# Iterative methodology on locating a cement plant

**Part of the following topical collections:**

## Abstract

In this study, a cement plant location was determined by considering essential parameters such as the locations of resources and their importance in the manufacturing process. A crucial mathematical problem, named Weber problem, reinforced the decision of the method of allocating the factory. Additionally, not only the limitations of the cement production but also the importance weights of goods used in the manufacturing were taken into account in the iterative methodology in order to answer the engineering question via the mathematical problem. As a result, by optimizing the case through the iterations introduced in the paper, the location of the cement plant was set. Hence several losses such as extra travel distances and time wasting in transportation were minimized.

## Keywords

Cement plant Iterative technique Optimization Transportation cost Weber problem## 1 Introduction

For many decades, mathematical techniques, models, and methodologies have been essential in order to provide the understanding of countless engineering processes and implementations. Using mathematical models in many academic researches, it was demonstrated that numerous infrastructure problems can be solved, for instance, locating facilities or infrastructure related to a specific industry such as cement production.

The location of a facility is the place where the business will be established and will continue to work throughout service life. In determining the business strategy, the company determines what goods or services will be offered and in which market it will compete. After making the product and process design decisions, the next step is the choice of location. Location decision affects costs of supplying inputs, production, and distribution, thus influencing productivity. The location of the establishment is in question not only in new establishments, but also in decisions expanding the facility, producing new products, or adding a new section to the plant.

Therefore, the scope of this work is to make right, healthy, and sustainable location determination for a selected specific industry, namely cement manufacturing facility by using a method mentioned later on, which can be applied to any kind of facility construction by taking the parameters affecting the cost into account. Cement production industry is vital for the economic development of a country and cannot be totally removed. Thus eliminating the damaging effects of such facilities can be a more preferable way in order to determine the most convenient location of these plants. This study will offer a route for determination of location for similar industrial activities rather than only cement production.

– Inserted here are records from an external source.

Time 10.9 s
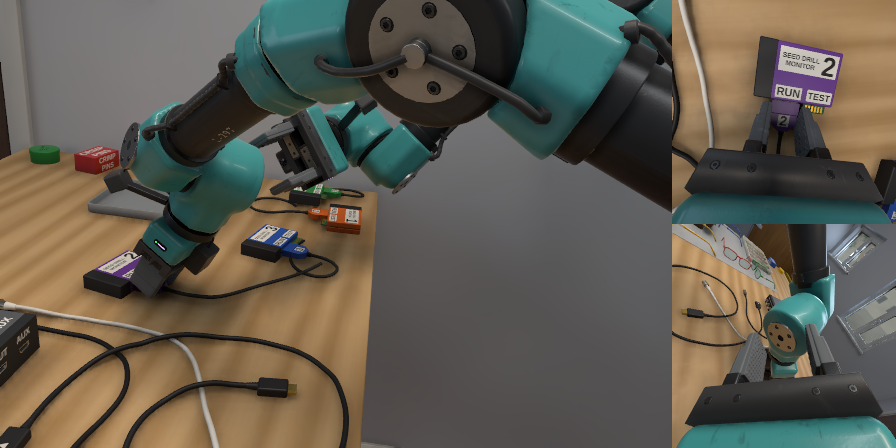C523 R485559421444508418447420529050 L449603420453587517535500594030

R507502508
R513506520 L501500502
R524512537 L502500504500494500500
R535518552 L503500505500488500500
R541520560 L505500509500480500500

The remainder of this paper is organized as follows. In the next section (Sect. 2), a literature review is provided. Section 3 describes the methodology, including the models applied for the implementation of our proposed approach. In Sect. 4, we present a typical case study, followed by the main results in Sect. 5 with discussions. Finally, conclusions are delivered in Sect. 6.

## 2 Literature review

Using mathematical techniques and models in many academic researches for many decades, it was shown that several infrastructure and transportation problems can be solved when locating facilities related to a particular industry. For instance, research on the problems of optimizing transportation costs, network analysis, and regulating the road capacities on a transportation network can be described via inequalities [1, 2, 3]. After employing an optimization technique, solutions with an adequate performance of traffic, location analysis, including transportation, can be found. Another specific area could be determining a transportation activity location such as that of a cement plant, which is one of the most common concerns of local or regional authorities. For such a purpose, many researches have been conducted in the literature. Researchers [4] studied the problem of locating undesirable facilities such as landfills, creating potential effects of soil anomalies. They utilized different maps such as those of land use, soil, rivers, road networks, etc., in order to overlay them in a geographical information system (GIS). There are musts and needs in order to locate facilities. For example, a facility could be located a few kilometers away from cultivable lands and within a specific distance from an asphalt road. In addition, specific facilities such as cement plants, which may cause undesirable effects to the environment, must keep a certain distance to special places such as residential areas. Therefore, due to the negative impact of cement plants on the environment, alternative materials instead of cement have been sought by some investigators in their research [5, 6]. Alternative areas can be revealed using the tools of computer software including mathematical models.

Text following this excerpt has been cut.